L’acquisition d’une série de cinq œuvres, dont quatre par voie de préemption, a permis au musée de compléter et d’enrichir le don consenti par la famille Jundt, descendants des Bracquemond, dont un tableau important de Marie Bracquemond, représentant son fils. La palette de Marie Bracquemond s’éclaircit lorsqu’elle rejoint les impressionnistes, dès 1879. Sa touche se fait plus libre tandis que ses sujets se détournent de l’histoire au profit de scènes évoquant la vie moderne. Cinq de ses œuvres dont trois peintures figurent à la dernière exposition impressionniste (1886). Parmi elles, un Portrait de M. F. Bracquemond, son époux, et un Portrait de jeune garçon que le catalogue de la vente chez Artcurialle 30 avril 2024, identifie au Portrait de Pierre Bracquemond enfant (lot n°6). Âgé ici de onze ans, Pierre Bracquemond (1870-1926), qui deviendra artiste à son tour, est le fils unique de Félix et Marie Bracquemond, laquelle le prend souvent comme modèle. Le caractère très abouti de cette œuvre, sa présence à la dernière exposition impressionniste, ses liens profonds avec l’histoire de la famille Bracquemond dans laquelle elle est demeurée jusqu’à présent contribuent à enrichir significativement le fonds du musée d’Orsay dédié à Marie Bracquemond.

Le musée d’Orsay s’est également enrichi de deux dessins préparatoires de Marie Bracquemond pour son grand panneau décoratif Les Muses des arts.
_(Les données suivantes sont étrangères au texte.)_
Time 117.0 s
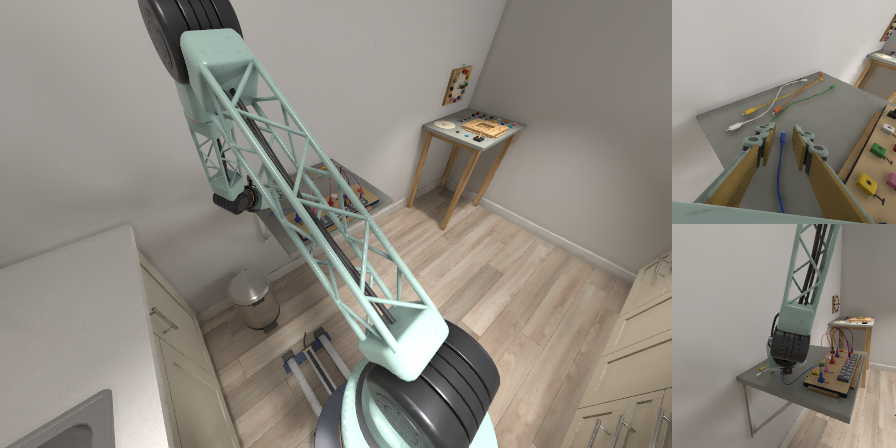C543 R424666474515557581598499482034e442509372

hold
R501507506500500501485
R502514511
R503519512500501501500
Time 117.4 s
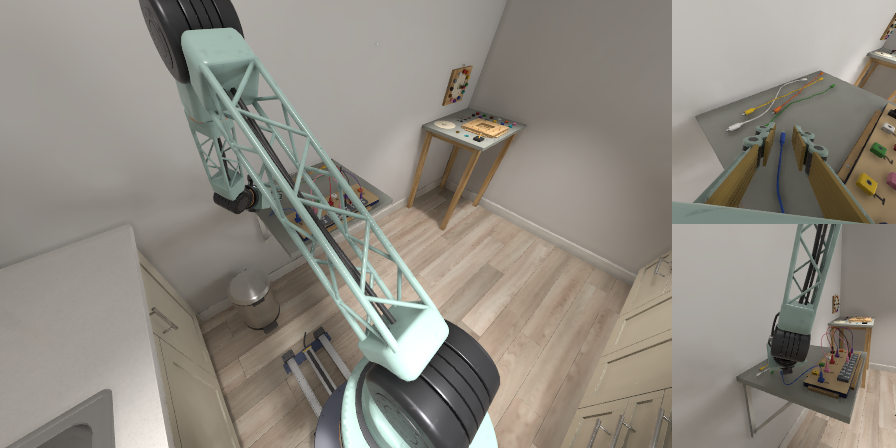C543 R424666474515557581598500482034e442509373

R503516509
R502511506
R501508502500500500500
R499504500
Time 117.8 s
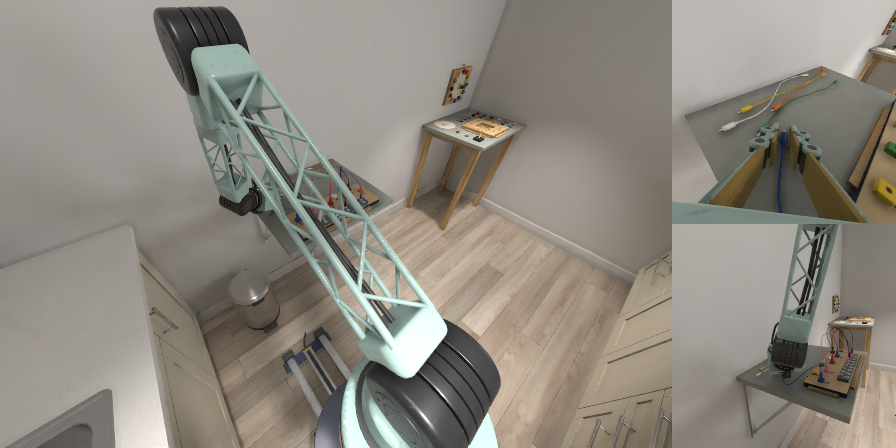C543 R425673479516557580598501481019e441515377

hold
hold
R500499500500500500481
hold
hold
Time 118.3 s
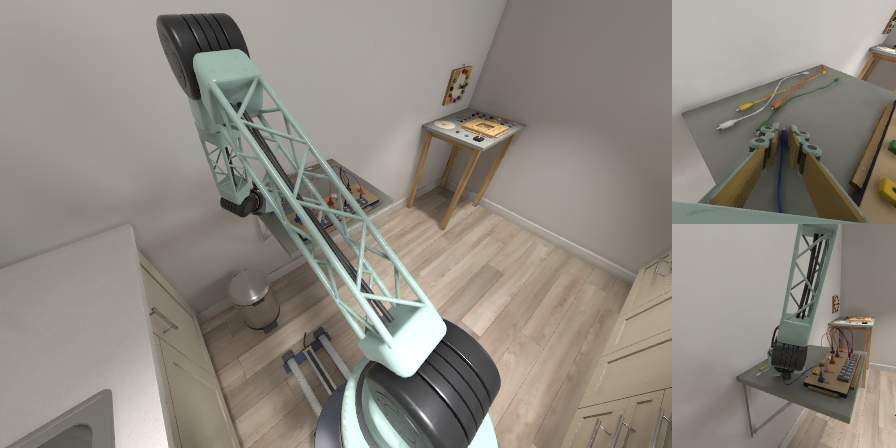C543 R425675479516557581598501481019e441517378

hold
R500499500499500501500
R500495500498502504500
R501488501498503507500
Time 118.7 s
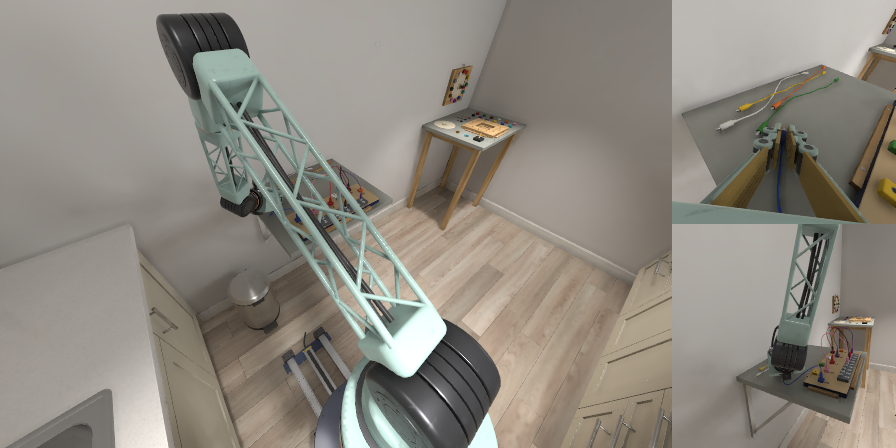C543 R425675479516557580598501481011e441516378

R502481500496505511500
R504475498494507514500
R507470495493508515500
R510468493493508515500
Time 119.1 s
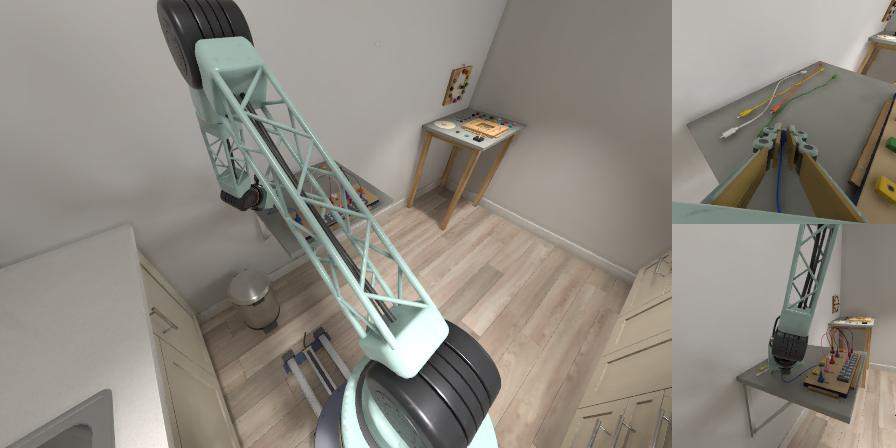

Marie Bracquemond, qui fut une artiste importante de l’atelier d’Auteuil dirigé par son époux Félix, et la première à introduire la céramique dans une exposition impressionniste en 1879, conçut en effet ce décor monumental de carreaux de céramique pour le stand de la manufacture Haviland à l’Exposition universelle de 1878 à Paris. Sept muses y sont représentées au lieu des neuf énéralement admises, dont celles de la Peinture, l’Architecture et la Sculpture qui remplacent dans cette composition les allégories des arts libéraux. Cette œuvre monumentale a priori détruite n’est malheureusement plus connue que par des dessins préparatoires et une photographie. Le dessin aquarellé acquis à la vente du 30 avril 2024 montre un état sans doute précoce du projet, avec une composition en hauteur largement ouverte sur le ciel et sans doute destinée à orner une porte de l’Exposition universelle comme l’indique une annotation de la main de Félix au bas de l’aquarelle. Le dessin au fusain et à la gouache constitue quant à lui une étude pour la muse de la Poésie, qui témoigne notamment du travail de l’artiste sur la robe soyeuse et le visage empreint de solennité tourné vers le spectateur. Avec un dessin et une gouache préparatoire à l’œuvre Les Muses des arts, issus de la donation, le musée d’Orsay conserve désormais la collection de référence pour cette œuvre, capitale pour l’histoire de la céramique.

Deux dessins d’arts décoratifs réalisés par Félix Bracquemond ont également pu être acquis lors de la vente. Le dessin préparatoire à un plat commémoratif de la guerre franco-prussienne qui semble n’avoir jamais été exécuté, précisément daté de décembre 1870, résume de manière allégorique les événements : la France apparaît sous les traits d’une jeune femme, entièrement vêtue de noir et enveloppée dans le drapeau français qui devient son linceul puisqu’elle gît inanimée au bord du Rhin, tandis que les feux de la guerre au loin sont encore visibles. La figure a fait l’objet d’une première ébauche au bas de la feuille à la mine graphite, ainsi que son poing un peu plus haut, tandis qu’une inscription de la main de Bracquemond décrit avec lyrisme son intention. Ce dessin témoigne non seulement de l’engagement politique de son auteur et complète l’ensemble important d’œuvres liées à la guerre de 1870 et à la Commune conservées au musée d’Orsay. La grande étude pour un sucrier du service Parabère relève d’un travail très différent et relativement isolé dans l’œuvre de Bracquemond de par son style empruntant aux formes rocailles du XVIIIe siècle. Le service ne fut pas réalisé sous la forme présentée ici, mais ce dessin révèle le brio avec lequel Bracquemond passe de la forme du sucrier au décor rocaille épousant intimement le galbe du pied, de la panse et du couvercle, ainsi que le plateau asymétrique qui parachève l’ensemble. Ce dessin complète l’ensemble de trois calques de travail pour le service Parabère donnés par la famille Jundt en début d’année.